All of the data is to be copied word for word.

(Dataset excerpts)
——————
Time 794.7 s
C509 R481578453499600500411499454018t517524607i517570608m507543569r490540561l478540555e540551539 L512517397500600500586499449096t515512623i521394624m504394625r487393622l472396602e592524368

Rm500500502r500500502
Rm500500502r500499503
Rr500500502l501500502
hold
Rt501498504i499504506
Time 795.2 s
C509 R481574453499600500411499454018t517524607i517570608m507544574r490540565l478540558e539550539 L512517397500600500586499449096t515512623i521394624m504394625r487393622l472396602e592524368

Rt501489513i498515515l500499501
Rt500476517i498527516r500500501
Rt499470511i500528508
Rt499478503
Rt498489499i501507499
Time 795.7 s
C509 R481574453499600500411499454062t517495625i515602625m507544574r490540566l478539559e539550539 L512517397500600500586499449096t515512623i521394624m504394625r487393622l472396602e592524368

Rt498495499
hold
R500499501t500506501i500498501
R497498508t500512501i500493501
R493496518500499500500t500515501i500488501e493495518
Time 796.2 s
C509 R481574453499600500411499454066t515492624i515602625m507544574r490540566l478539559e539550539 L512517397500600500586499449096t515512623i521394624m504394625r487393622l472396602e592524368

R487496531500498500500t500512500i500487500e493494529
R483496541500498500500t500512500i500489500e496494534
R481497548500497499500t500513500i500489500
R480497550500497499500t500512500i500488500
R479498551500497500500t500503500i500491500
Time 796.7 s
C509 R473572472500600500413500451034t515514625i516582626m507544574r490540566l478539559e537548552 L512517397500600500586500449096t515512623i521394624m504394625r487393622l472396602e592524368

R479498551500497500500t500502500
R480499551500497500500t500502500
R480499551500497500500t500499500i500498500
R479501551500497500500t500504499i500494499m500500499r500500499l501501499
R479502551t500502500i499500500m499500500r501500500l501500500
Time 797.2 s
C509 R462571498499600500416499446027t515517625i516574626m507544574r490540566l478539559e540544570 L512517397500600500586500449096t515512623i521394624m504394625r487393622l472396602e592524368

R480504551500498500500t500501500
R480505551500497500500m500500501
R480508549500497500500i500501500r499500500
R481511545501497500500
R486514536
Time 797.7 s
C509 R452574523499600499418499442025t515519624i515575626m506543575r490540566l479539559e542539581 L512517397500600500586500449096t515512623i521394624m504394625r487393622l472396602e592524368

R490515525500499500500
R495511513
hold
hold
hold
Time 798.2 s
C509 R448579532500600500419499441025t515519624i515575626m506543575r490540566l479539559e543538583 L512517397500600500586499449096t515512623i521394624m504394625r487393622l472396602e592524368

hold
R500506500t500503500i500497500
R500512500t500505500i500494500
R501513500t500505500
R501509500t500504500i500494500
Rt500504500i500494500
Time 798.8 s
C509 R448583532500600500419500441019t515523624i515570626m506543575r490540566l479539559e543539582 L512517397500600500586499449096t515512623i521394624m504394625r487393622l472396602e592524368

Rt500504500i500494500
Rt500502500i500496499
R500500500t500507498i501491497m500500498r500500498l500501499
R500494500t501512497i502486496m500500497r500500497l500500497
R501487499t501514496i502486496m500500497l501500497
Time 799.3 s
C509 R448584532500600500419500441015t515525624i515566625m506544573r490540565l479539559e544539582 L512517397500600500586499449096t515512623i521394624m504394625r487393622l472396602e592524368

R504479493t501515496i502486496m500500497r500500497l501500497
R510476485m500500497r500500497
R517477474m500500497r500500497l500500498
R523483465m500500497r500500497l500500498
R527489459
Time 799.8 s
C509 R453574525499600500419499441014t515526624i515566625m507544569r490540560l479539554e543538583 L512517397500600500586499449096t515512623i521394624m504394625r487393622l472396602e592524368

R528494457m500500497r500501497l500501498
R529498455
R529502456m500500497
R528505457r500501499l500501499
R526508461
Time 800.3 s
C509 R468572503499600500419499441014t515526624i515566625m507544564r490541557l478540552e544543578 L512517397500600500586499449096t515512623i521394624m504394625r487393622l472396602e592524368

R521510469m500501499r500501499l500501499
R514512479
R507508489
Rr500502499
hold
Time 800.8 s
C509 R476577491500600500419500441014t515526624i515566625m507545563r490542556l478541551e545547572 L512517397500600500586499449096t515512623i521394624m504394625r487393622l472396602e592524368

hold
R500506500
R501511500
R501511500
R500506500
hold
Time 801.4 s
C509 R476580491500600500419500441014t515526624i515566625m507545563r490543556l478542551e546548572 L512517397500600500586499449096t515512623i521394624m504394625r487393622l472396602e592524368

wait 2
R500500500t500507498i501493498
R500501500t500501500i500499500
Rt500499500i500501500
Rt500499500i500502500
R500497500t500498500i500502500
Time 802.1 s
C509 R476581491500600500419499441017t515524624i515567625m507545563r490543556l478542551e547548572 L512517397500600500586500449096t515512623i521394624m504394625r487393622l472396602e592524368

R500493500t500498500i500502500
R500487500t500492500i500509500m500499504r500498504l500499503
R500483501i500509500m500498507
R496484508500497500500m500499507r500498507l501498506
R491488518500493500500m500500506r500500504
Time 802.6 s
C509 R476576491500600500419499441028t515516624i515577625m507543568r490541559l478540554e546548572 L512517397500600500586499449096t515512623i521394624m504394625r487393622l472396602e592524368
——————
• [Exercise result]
Time 794.7 s
C509 R481578453499600500411499454018t517524607i517570608m507543569r490540561l478540555e540551539 L512517397500600500586499449096t515512623i521394624m504394625r487393622l472396602e592524368

Rm500500502r500500502
Rm500500502r500499503
Rr500500502l501500502
hold
Rt501498504i499504506
Time 795.2 s
C509 R481574453499600500411499454018t517524607i517570608m507544574r490540565l478540558e539550539 L512517397500600500586499449096t515512623i521394624m504394625r487393622l472396602e592524368

Rt501489513i498515515l500499501
Rt500476517i498527516r500500501
Rt499470511i500528508
Rt499478503
Rt498489499i501507499
Time 795.7 s
C509 R481574453499600500411499454062t517495625i515602625m507544574r490540566l478539559e539550539 L512517397500600500586499449096t515512623i521394624m504394625r487393622l472396602e592524368

Rt498495499
hold
R500499501t500506501i500498501
R497498508t500512501i500493501
R493496518500499500500t500515501i500488501e493495518
Time 796.2 s
C509 R481574453499600500411499454066t515492624i515602625m507544574r490540566l478539559e539550539 L512517397500600500586499449096t515512623i521394624m504394625r487393622l472396602e592524368

R487496531500498500500t500512500i500487500e493494529
R483496541500498500500t500512500i500489500e496494534
R481497548500497499500t500513500i500489500
R480497550500497499500t500512500i500488500
R479498551500497500500t500503500i500491500
Time 796.7 s
C509 R473572472500600500413500451034t515514625i516582626m507544574r490540566l478539559e537548552 L512517397500600500586500449096t515512623i521394624m504394625r487393622l472396602e592524368

R479498551500497500500t500502500
R480499551500497500500t500502500
R480499551500497500500t500499500i500498500
R479501551500497500500t500504499i500494499m500500499r500500499l501501499
R479502551t500502500i499500500m499500500r501500500l501500500
Time 797.2 s
C509 R462571498499600500416499446027t515517625i516574626m507544574r490540566l478539559e540544570 L512517397500600500586500449096t515512623i521394624m504394625r487393622l472396602e592524368

R480504551500498500500t500501500
R480505551500497500500m500500501
R480508549500497500500i500501500r499500500
R481511545501497500500
R486514536
Time 797.7 s
C509 R452574523499600499418499442025t515519624i515575626m506543575r490540566l479539559e542539581 L512517397500600500586500449096t515512623i521394624m504394625r487393622l472396602e592524368

R490515525500499500500
R495511513
hold
hold
hold
Time 798.2 s
C509 R448579532500600500419499441025t515519624i515575626m506543575r490540566l479539559e543538583 L512517397500600500586499449096t515512623i521394624m504394625r487393622l472396602e592524368

hold
R500506500t500503500i500497500
R500512500t500505500i500494500
R501513500t500505500
R501509500t500504500i500494500
Rt500504500i500494500
Time 798.8 s
C509 R448583532500600500419500441019t515523624i515570626m506543575r490540566l479539559e543539582 L512517397500600500586499449096t515512623i521394624m504394625r487393622l472396602e592524368

Rt500504500i500494500
Rt500502500i500496499
R500500500t500507498i501491497m500500498r500500498l500501499
R500494500t501512497i502486496m500500497r500500497l500500497
R501487499t501514496i502486496m500500497l501500497
Time 799.3 s
C509 R448584532500600500419500441015t515525624i515566625m506544573r490540565l479539559e544539582 L512517397500600500586499449096t515512623i521394624m504394625r487393622l472396602e592524368

R504479493t501515496i502486496m500500497r500500497l501500497
R510476485m500500497r500500497
R517477474m500500497r500500497l500500498
R523483465m500500497r500500497l500500498
R527489459
Time 799.8 s
C509 R453574525499600500419499441014t515526624i515566625m507544569r490540560l479539554e543538583 L512517397500600500586499449096t515512623i521394624m504394625r487393622l472396602e592524368

R528494457m500500497r500501497l500501498
R529498455
R529502456m500500497
R528505457r500501499l500501499
R526508461
Time 800.3 s
C509 R468572503499600500419499441014t515526624i515566625m507544564r490541557l478540552e544543578 L512517397500600500586499449096t515512623i521394624m504394625r487393622l472396602e592524368

R521510469m500501499r500501499l500501499
R514512479
R507508489
Rr500502499
hold
Time 800.8 s
C509 R476577491500600500419500441014t515526624i515566625m507545563r490542556l478541551e545547572 L512517397500600500586499449096t515512623i521394624m504394625r487393622l472396602e592524368

hold
R500506500
R501511500
R501511500
R500506500
hold
Time 801.4 s
C509 R476580491500600500419500441014t515526624i515566625m507545563r490543556l478542551e546548572 L512517397500600500586499449096t515512623i521394624m504394625r487393622l472396602e592524368

wait 2
R500500500t500507498i501493498
R500501500t500501500i500499500
Rt500499500i500501500
Rt500499500i500502500
R500497500t500498500i500502500
Time 802.1 s
C509 R476581491500600500419499441017t515524624i515567625m507545563r490543556l478542551e547548572 L512517397500600500586500449096t515512623i521394624m504394625r487393622l472396602e592524368

R500493500t500498500i500502500
R500487500t500492500i500509500m500499504r500498504l500499503
R500483501i500509500m500498507
R496484508500497500500m500499507r500498507l501498506
R491488518500493500500m500500506r500500504
Time 802.6 s
C509 R476576491500600500419499441028t515516624i515577625m507543568r490541559l478540554e546548572 L512517397500600500586499449096t515512623i521394624m504394625r487393622l472396602e592524368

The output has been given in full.